Disjoint open sets in a metric subspace corresponds to disjoint open sets in the original metric space.

A classic lemma on metric subspaces (useful in dimension theory, e.g. see van Mill, infinite-dimensional topology, prerequisites and an introduction p. 127):

let $Y$ be a subspace of the metric space $X$ and denote by $\rho Y$ ($\rho X$) the set of closed subsets of $Y$ (resp. $X$) and define $d(x,\emptyset)=+\infty$ for convenience.

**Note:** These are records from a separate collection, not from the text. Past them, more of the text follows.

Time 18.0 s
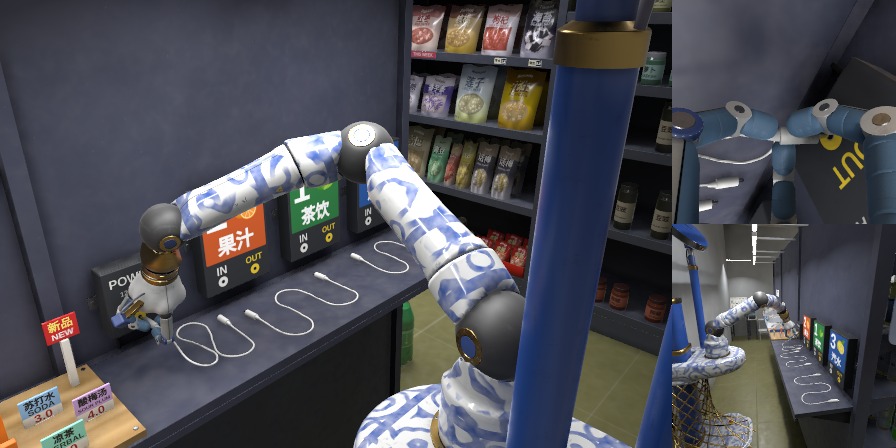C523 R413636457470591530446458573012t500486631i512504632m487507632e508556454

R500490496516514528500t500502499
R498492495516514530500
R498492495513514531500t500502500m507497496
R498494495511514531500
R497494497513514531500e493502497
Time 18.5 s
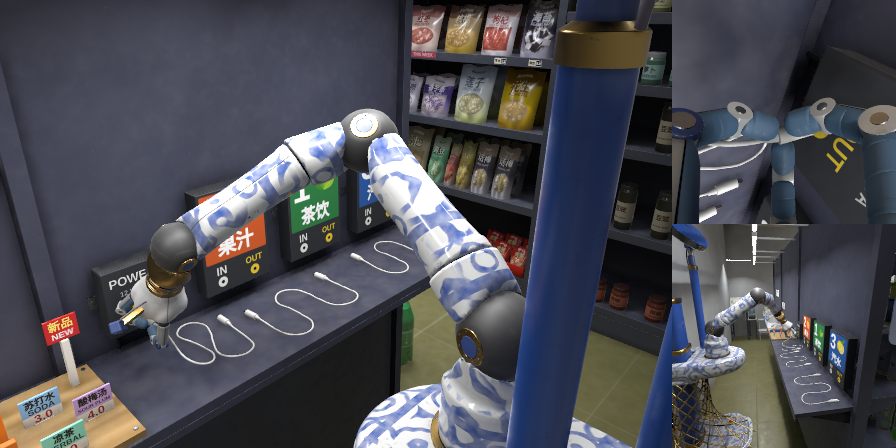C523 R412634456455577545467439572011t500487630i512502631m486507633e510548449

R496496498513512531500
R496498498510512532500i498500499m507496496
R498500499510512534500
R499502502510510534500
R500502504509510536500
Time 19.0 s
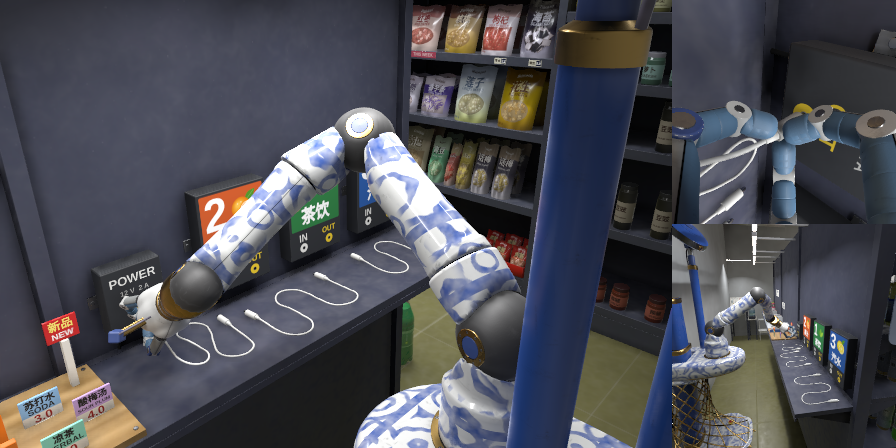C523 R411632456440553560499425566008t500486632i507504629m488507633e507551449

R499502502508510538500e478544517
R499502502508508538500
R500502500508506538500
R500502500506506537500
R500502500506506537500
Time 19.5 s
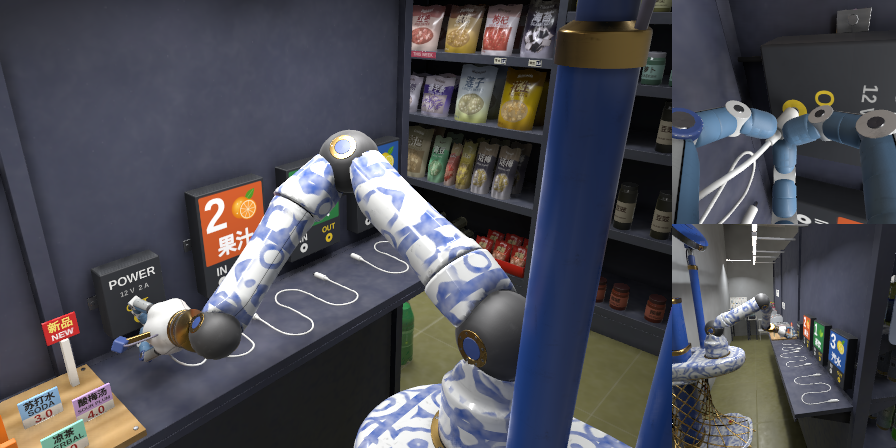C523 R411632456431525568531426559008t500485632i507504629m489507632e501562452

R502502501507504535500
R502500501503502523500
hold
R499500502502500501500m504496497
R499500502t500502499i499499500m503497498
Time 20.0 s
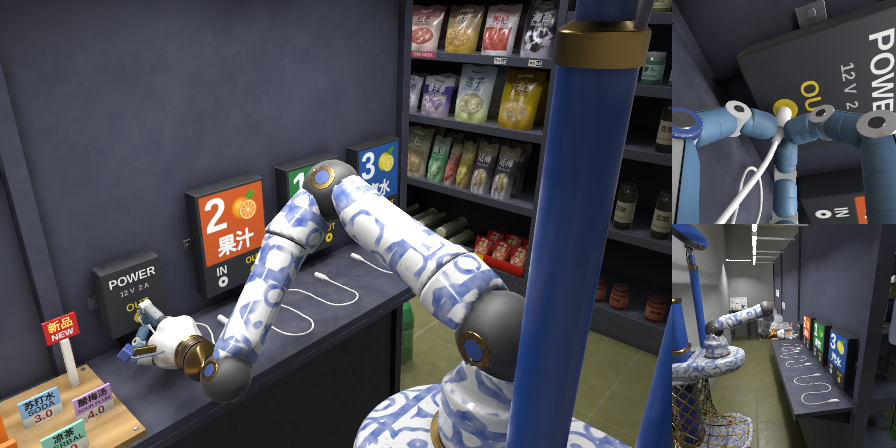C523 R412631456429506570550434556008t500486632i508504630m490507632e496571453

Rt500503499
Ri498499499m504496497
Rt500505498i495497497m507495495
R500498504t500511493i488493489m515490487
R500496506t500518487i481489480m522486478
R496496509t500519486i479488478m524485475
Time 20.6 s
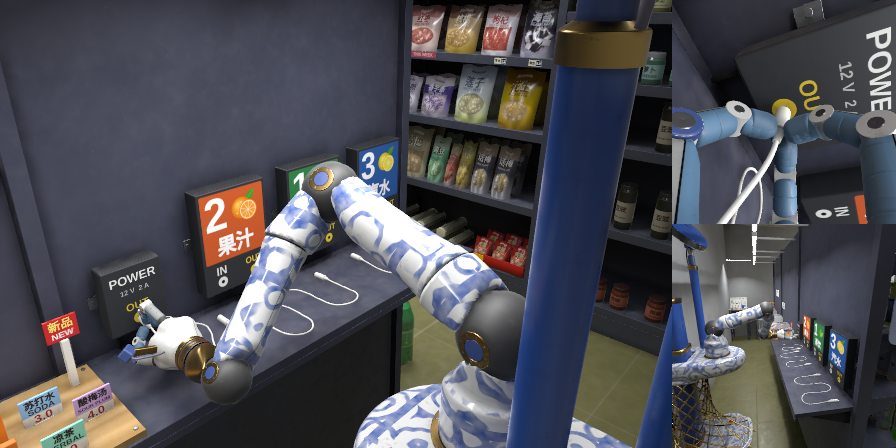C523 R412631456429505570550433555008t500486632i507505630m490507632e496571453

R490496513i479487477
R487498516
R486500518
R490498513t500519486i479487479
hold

Then for a closed $A \subseteq Y$ the set $\kappa(A)=\{x \in X: d(x,A) \le d(x,Y \setminus A) \}$ defines a map from $\rho Y \to \rho X$ with the following properties

  1. $\kappa(\emptyset)=\emptyset, \kappa(Y)=X$.
  2. $\kappa(A) \cap Y = A$ for any $A \in \rho Y$.
  3. If $A \subseteq B, A,B \in \rho Y$ then $\kappa A \subseteq \kappa(B)$.
  4. If $A,B \in \rho Y$, $\kappa(A \cup B)=\kappa(A) \cup \kappa(B)$.

The proof isn't hard.

Now, if you have disjoint open $O, O'$ in $Y$. Then $A := Y\setminus O$ is in $\rho Y$, and so is $B:= Y \setminus O'$ and disjointness tells us that $A \cup B = Y$ so $\kappa(A) \cup \kappa(B)=\kappa(Y)=X$ and so it's clear that $U = X\setminus \kappa(A)$ and $U' = X\setminus \kappa(B)$ are the required disjoint "$X$-extensions" for $O$ resp. $O'$.


Suppose $Y$ is a subspace of a metric space $X$, and $U_1,U_2$ are subsets of $Y$ which are open in $Y$. Assuming $U_1$ and $U_2$ are nonempty, the disjoint sets $$V_1=\{x\in X:d(x,U_1)\lt d(x,U_2\}$$ and $$V_2=\{x\in X:d(x,U_2)\lt d(x,U_1\}$$ are open because the functions $x\mapsto d(x,U_1)$ and $x\mapsto d(x,U_2)$ are continuous. Finally, $U_1\subseteq V_1$ because $$x\in U_1\implies d(x,U_1)=0\lt d(x,Y\setminus U_1)\le d(x,U_2)\implies x\in V_1,$$

and similarly $U_2\subseteq V_2$.

That's assuming $U_1$ and $U_2$ are nonempty. Of course, if $U_i=\emptyset$, we can simply take $V_i=\emptyset$ and $V_{3-i}=X$.

P.S. We may as well let $Y=U_1\cup U_2$. That is, all we need to assume is that $U_1$ and $U_2$ are disjoint sets which are open in $U_1\cup U_2$, which is another way of saying that $U_1$ and $U_2$ are separated sets, disjoint sets such that neither contains a limit point of the other. We have shown that in a metric space, any two separated sets (for example, disjoint closed sets) are contained in disjoint open sets.